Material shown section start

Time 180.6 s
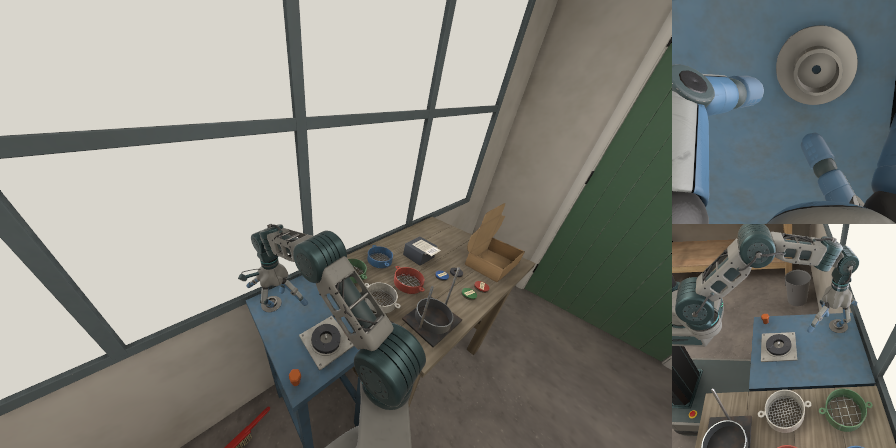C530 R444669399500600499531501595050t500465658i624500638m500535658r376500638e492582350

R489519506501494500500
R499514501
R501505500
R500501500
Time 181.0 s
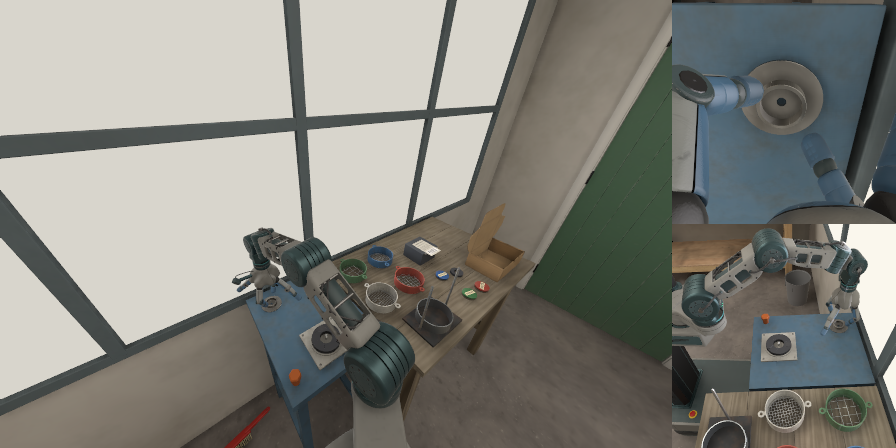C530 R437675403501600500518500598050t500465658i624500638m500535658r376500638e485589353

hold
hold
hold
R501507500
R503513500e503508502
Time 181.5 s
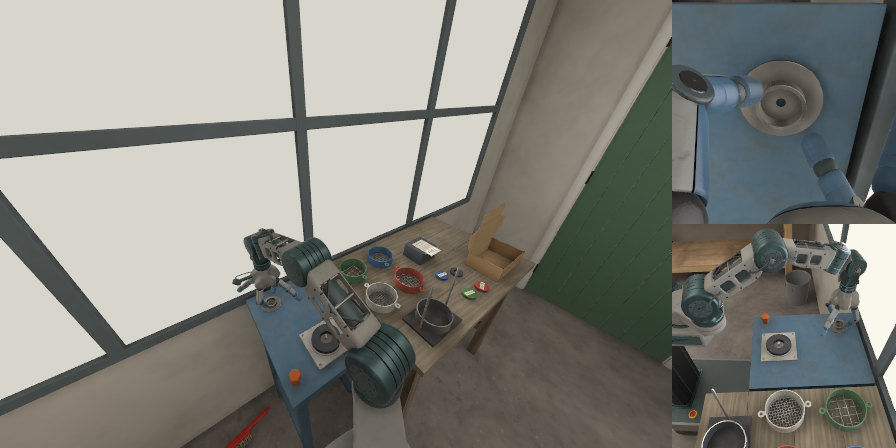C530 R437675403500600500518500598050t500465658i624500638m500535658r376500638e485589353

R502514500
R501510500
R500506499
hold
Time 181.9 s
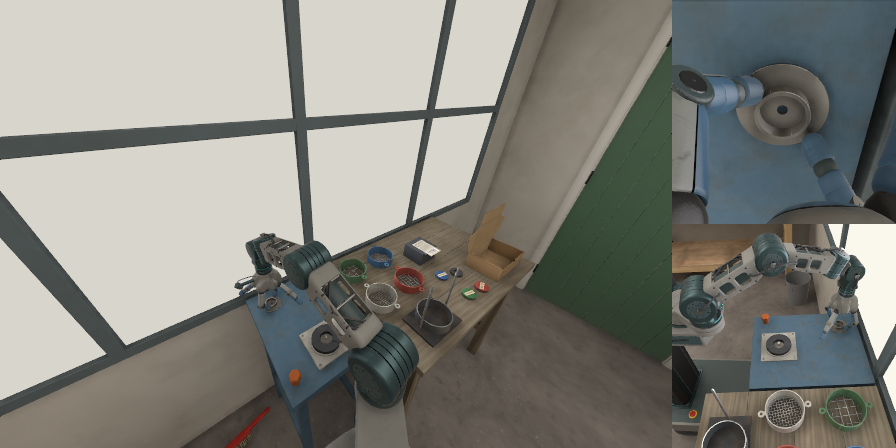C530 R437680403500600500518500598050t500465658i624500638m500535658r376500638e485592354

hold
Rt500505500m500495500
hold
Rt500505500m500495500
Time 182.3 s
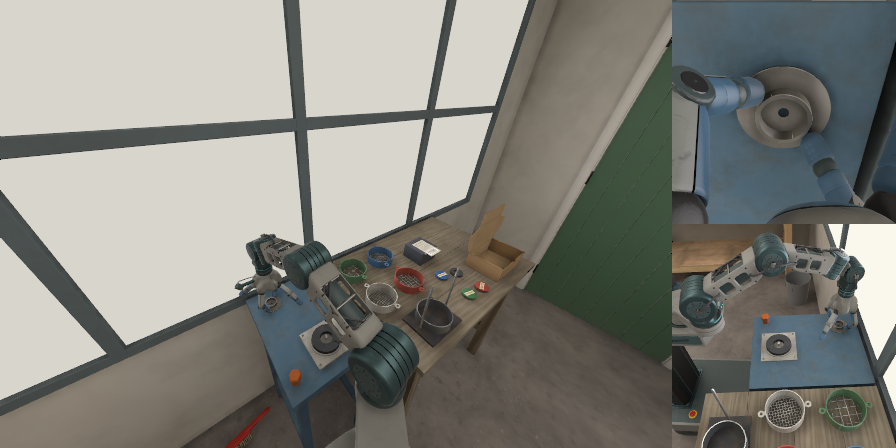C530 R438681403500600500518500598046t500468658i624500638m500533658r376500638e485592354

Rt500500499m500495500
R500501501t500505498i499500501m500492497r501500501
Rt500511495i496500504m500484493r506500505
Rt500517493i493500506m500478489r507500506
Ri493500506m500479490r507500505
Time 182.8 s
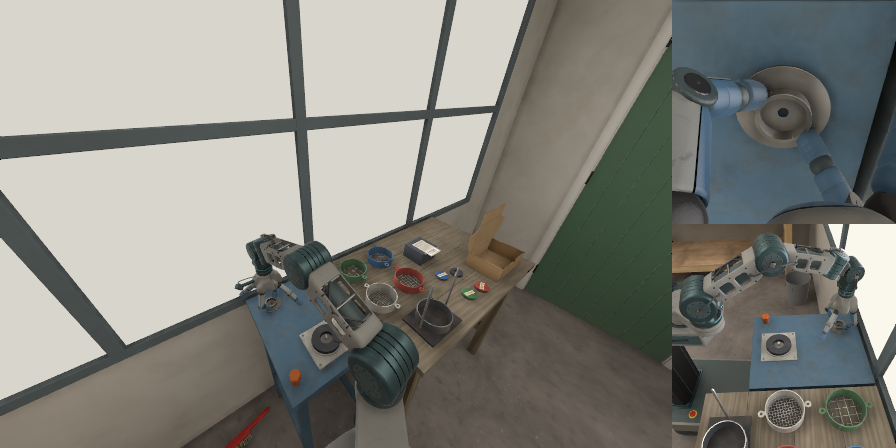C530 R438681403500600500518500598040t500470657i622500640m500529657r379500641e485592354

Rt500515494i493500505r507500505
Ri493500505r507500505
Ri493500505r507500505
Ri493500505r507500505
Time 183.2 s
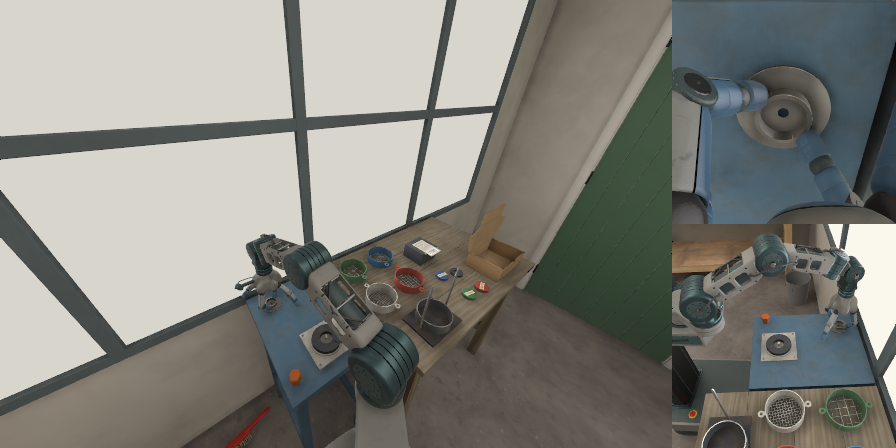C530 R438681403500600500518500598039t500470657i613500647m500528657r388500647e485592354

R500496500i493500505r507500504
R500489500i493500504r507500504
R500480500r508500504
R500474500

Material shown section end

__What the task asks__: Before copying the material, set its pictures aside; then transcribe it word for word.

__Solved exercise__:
Time 180.6 s
C530 R444669399500600499531501595050t500465658i624500638m500535658r376500638e492582350

R489519506501494500500
R499514501
R501505500
R500501500
Time 181.0 s
C530 R437675403501600500518500598050t500465658i624500638m500535658r376500638e485589353

hold
hold
hold
R501507500
R503513500e503508502
Time 181.5 s
C530 R437675403500600500518500598050t500465658i624500638m500535658r376500638e485589353

R502514500
R501510500
R500506499
hold
Time 181.9 s
C530 R437680403500600500518500598050t500465658i624500638m500535658r376500638e485592354

hold
Rt500505500m500495500
hold
Rt500505500m500495500
Time 182.3 s
C530 R438681403500600500518500598046t500468658i624500638m500533658r376500638e485592354

Rt500500499m500495500
R500501501t500505498i499500501m500492497r501500501
Rt500511495i496500504m500484493r506500505
Rt500517493i493500506m500478489r507500506
Ri493500506m500479490r507500505
Time 182.8 s
C530 R438681403500600500518500598040t500470657i622500640m500529657r379500641e485592354

Rt500515494i493500505r507500505
Ri493500505r507500505
Ri493500505r507500505
Ri493500505r507500505
Time 183.2 s
C530 R438681403500600500518500598039t500470657i613500647m500528657r388500647e485592354

R500496500i493500505r507500504
R500489500i493500504r507500504
R500480500r508500504
R500474500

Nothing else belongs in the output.